18 February 2009: "Pick an Authentic Group of Core Bros"

This post is about decentered subjectivity and the paradox of displaced identity. Carles investigates how our autonomous identity is beset with leakages through the various associations forced upon us by the contingency of our being and by how we are interpolated/interpellated socially. As Freud investigated, the ego is often at the mercy of group psychology. In "Group Psychology and the Analysis of the Ego," Freud writes:
an individual in a group is subjected through its influence to what is often a profound alteration in his mental activity. His emotions become extraordinarily intensified, while his intellectual ability becomes markedly reduced, both processes being evidently in the direction of an approximation to the other individuals in the group; and this result can only be reached by the removal of those inhibitions upon his instincts which are peculiar to each individual, and by his resigning those expressions of his inclinations which are especially his own.
Carles distills and modernizes that insight for late capitalism's distinct dasein. "I was looking at groups of bros who I might want 2 search for on FaceTwitspace, and I wondered which group would take my personal brand to the next level [via association]."

Of course, the "next level" is potentially the dissolution of the very concept of levels, as ego dissolves into a collective presence, typified by Carles' frequent and pointed use of the second person plural, "yall." But one must always also confront the danger that the ego will experience annihilating isolation, forcing a suboptimal identificatory gesturation. Carles captures that fear eloquently: "Glad I’m not associated with that pack of leftover bros who banded together to come bros"

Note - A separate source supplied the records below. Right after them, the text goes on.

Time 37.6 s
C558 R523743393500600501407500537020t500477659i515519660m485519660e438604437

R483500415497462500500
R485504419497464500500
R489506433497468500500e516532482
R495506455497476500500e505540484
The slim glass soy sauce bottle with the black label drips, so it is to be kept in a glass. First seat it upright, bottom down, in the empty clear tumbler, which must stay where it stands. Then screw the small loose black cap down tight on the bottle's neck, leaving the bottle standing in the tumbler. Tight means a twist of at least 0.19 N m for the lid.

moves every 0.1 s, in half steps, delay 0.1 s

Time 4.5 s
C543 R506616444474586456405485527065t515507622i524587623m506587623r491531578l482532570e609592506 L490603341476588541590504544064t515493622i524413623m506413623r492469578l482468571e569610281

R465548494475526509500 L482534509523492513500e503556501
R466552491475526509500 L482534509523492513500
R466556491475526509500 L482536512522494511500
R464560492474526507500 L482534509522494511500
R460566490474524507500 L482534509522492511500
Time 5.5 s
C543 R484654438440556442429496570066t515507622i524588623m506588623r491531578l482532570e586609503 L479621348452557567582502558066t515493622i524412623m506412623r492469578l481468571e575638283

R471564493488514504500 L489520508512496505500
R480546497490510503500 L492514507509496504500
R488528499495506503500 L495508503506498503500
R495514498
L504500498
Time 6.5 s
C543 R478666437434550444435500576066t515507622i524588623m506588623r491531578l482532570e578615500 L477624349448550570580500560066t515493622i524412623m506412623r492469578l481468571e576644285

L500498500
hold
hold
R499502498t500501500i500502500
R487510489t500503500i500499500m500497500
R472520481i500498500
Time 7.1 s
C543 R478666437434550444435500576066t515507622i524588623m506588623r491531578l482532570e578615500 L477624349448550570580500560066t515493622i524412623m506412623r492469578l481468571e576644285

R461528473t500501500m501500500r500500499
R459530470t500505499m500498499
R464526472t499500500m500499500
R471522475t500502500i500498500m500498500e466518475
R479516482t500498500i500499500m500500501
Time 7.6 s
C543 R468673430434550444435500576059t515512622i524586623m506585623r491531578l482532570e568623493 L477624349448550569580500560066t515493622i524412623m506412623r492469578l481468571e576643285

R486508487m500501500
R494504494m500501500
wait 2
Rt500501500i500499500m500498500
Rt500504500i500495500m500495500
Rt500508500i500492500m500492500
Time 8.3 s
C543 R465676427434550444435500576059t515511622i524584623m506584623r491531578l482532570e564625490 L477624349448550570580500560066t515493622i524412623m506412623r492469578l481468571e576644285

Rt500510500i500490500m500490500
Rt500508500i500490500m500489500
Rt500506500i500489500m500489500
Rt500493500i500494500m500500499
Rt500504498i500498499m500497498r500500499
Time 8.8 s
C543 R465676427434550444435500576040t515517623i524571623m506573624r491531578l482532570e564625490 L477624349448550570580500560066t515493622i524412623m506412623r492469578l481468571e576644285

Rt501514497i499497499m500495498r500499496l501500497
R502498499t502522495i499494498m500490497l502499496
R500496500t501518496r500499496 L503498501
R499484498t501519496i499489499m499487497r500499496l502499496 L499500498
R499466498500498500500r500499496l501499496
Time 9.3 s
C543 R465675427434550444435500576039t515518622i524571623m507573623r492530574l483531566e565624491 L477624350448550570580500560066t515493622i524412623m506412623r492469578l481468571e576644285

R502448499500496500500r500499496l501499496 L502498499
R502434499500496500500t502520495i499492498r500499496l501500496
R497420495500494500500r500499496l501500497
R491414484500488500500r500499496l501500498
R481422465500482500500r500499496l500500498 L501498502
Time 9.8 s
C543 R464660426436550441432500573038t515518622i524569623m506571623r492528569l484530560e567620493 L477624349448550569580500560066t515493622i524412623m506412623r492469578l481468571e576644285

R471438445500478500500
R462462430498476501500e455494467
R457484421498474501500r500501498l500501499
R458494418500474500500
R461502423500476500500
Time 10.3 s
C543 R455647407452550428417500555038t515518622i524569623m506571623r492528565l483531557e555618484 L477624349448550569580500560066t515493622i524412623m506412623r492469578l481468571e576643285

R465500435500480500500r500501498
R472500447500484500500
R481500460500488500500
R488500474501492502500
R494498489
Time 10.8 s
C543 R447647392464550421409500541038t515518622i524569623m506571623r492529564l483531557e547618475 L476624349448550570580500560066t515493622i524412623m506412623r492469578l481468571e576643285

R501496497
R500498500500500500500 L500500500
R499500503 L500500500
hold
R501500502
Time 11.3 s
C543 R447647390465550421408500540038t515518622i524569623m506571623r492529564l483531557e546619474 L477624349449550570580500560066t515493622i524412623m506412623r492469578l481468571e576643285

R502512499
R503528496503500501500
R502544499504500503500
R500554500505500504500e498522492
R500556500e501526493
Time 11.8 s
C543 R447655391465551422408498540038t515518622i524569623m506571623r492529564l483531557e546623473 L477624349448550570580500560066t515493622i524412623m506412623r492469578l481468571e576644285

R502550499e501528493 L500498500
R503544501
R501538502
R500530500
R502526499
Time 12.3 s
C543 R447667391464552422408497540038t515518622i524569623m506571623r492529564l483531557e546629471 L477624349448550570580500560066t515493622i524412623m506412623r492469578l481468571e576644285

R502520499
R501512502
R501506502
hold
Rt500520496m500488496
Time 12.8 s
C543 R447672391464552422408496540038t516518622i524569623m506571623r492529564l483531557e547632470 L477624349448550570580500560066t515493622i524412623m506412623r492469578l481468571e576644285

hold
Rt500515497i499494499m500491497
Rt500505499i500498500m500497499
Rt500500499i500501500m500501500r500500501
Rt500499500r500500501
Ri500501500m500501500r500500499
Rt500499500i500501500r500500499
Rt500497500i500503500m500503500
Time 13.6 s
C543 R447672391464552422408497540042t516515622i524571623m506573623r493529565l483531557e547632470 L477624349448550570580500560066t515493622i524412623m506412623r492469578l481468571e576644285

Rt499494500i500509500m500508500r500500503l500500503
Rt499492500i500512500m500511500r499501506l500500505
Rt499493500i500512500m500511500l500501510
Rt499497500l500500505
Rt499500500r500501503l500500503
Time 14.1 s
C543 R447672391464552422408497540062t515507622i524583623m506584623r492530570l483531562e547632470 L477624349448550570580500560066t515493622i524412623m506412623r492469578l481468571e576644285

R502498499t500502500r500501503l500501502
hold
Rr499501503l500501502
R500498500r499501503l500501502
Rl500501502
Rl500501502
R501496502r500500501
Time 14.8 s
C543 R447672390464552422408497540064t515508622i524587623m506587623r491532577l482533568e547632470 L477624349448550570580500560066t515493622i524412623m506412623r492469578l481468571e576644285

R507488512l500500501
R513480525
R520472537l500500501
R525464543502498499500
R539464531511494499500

All social structurations, and all semiotic transactions in general, entail an excess, a "leftover." The question is always how to process and assimilate this "accursed share," as Bataille dubbed it. Carles theorizes the possibility that the contemporary invention/intervention of identity distributed online offers a solution, and at the same time challenges and dispatches the Freudian depth psychology model as a whole. "Doesn’t matter if u hang out with hollow people in order to establish your brand before moving on to people with ‘more depth.’" When it comes to the ego, there is no depth, only movement.